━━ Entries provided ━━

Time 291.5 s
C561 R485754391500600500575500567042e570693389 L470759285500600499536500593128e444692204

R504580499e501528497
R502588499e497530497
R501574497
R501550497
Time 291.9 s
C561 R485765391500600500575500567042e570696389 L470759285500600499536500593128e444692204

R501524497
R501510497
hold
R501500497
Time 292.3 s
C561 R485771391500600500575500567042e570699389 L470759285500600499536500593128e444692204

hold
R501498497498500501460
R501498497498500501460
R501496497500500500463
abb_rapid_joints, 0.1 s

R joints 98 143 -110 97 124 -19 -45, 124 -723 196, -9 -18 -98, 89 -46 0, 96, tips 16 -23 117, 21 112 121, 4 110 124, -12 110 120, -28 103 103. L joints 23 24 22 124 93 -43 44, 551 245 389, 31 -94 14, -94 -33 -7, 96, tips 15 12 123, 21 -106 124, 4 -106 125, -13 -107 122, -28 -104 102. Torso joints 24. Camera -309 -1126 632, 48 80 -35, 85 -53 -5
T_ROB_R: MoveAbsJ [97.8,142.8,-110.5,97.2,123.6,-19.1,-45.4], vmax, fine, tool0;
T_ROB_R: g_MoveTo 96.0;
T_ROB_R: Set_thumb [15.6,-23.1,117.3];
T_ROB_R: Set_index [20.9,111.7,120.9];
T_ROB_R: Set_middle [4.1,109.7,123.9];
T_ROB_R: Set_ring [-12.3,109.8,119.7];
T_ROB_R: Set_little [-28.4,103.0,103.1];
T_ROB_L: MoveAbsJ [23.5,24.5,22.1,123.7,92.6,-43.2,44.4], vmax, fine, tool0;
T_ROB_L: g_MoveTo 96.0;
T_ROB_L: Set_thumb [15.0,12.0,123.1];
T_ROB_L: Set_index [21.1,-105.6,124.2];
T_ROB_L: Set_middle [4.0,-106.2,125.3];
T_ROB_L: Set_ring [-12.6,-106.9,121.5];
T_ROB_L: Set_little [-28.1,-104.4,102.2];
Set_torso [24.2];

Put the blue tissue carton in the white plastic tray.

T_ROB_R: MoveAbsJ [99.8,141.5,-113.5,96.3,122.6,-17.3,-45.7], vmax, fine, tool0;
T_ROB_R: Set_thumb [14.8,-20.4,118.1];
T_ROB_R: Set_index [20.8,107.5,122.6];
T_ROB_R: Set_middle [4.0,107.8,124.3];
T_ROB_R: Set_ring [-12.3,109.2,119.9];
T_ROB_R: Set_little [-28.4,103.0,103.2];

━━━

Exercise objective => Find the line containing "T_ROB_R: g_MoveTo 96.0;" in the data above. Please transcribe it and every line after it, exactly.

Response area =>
T_ROB_R: g_MoveTo 96.0;
T_ROB_R: Set_thumb [15.6,-23.1,117.3];
T_ROB_R: Set_index [20.9,111.7,120.9];
T_ROB_R: Set_middle [4.1,109.7,123.9];
T_ROB_R: Set_ring [-12.3,109.8,119.7];
T_ROB_R: Set_little [-28.4,103.0,103.1];
T_ROB_L: MoveAbsJ [23.5,24.5,22.1,123.7,92.6,-43.2,44.4], vmax, fine, tool0;
T_ROB_L: g_MoveTo 96.0;
T_ROB_L: Set_thumb [15.0,12.0,123.1];
T_ROB_L: Set_index [21.1,-105.6,124.2];
T_ROB_L: Set_middle [4.0,-106.2,125.3];
T_ROB_L: Set_ring [-12.6,-106.9,121.5];
T_ROB_L: Set_little [-28.1,-104.4,102.2];
Set_torso [24.2];

Put the blue tissue carton in the white plastic tray.

T_ROB_R: MoveAbsJ [99.8,141.5,-113.5,96.3,122.6,-17.3,-45.7], vmax, fine, tool0;
T_ROB_R: Set_thumb [14.8,-20.4,118.1];
T_ROB_R: Set_index [20.8,107.5,122.6];
T_ROB_R: Set_middle [4.0,107.8,124.3];
T_ROB_R: Set_ring [-12.3,109.2,119.9];
T_ROB_R: Set_little [-28.4,103.0,103.2];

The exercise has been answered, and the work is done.